The Trial of James Ford Seale and Mississippi’s Struggle for Redemption
From Edgar Award Winner
Harry N. MacLean
“The Past Is Never Dead” is a book about a trial. In January 2007 the federal government charged James Ford Seale with conspiracy and kidnapping in the 1964 murder of two young black men. In May of 2007 Seale was tried for these crimes in Jackson, Mississippi. The book tells the story of the trial from beginning to end, and in the telling recreates the crime itself. The case has all the problems truly cold cases have: missing evidence, deceased or ancient witnesses, and decayed memories. The key evidence against Seale is the testimony of Charles Edwards, a fellow Klansman who was himself involved in the crime.
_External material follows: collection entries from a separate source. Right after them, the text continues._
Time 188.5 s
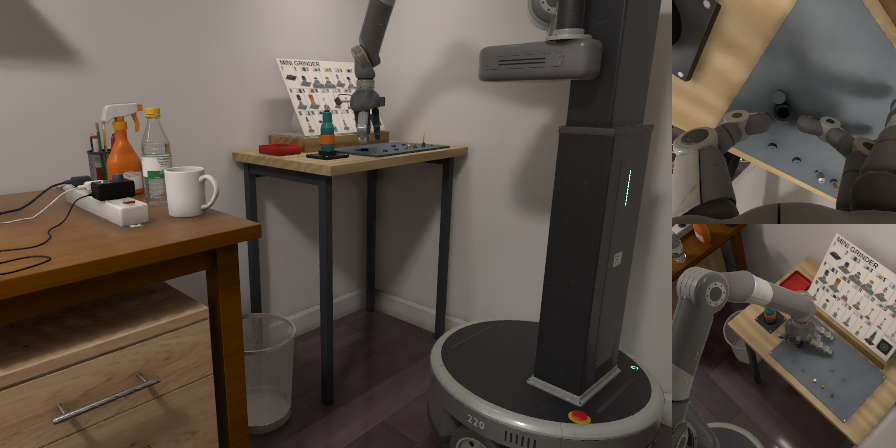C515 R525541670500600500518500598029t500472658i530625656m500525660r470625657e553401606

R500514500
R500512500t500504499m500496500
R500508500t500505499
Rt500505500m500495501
But the book is about much more than the trial. The title is from William Faulkner in his book “Requiem For A Nun,” and the full quote is: “The Past Is Never Dead. It’s not even past.” The story of the trial is woven together with the story of Mississippi, its past and its ongoing struggle for redemption.
Nothing stays frozen in time. Not even Mississippi. Mississippi today can’t be the Mississippi of yesterday. I was drawn to the notion of unraveling the modern truth of the place. Mississippi is, after all, the home of some of America’s greatest writers—William Faulkner, Tennessee Williams, William Percy, Eudora Welty—as well as its some of its most original musicians: Muddy Waters, Robert Johnson, and of course Elvis Presley. Is Mississippi still in the grip of its bloody, racist past? What does the place feel like? Is the Delta, once the world’s greatest cotton field (built and farmed by slaves), still rampant with the blues? Do the high school kids in Mound Bayou, an all-black town made up of descendents of the slaves of Jefferson Davis, text and get on Facebook?
So I set out to peel back the layers of perception. Not as a sociologist or historian, but as a writer, an observer, a curious American. I talked to Mississippians from all races, classes, and geographical regions. Statistics show Mississippians as the poorest, the fattest, and the dumbest in the Union—certainly an ugly image—but who are these people really? I tried to sense where Mississippi was on its path to redemption, and I came across the town of Sumner, in the Delta, where the murderers of Emmett Till were tried and acquitted in 1955. Sumner is trying with a good heart but considerable difficulty to move beyond its past and achieve some sort of racial reconciliation. In the book I tell the story of Sumner, to help tell the story of Mississippi.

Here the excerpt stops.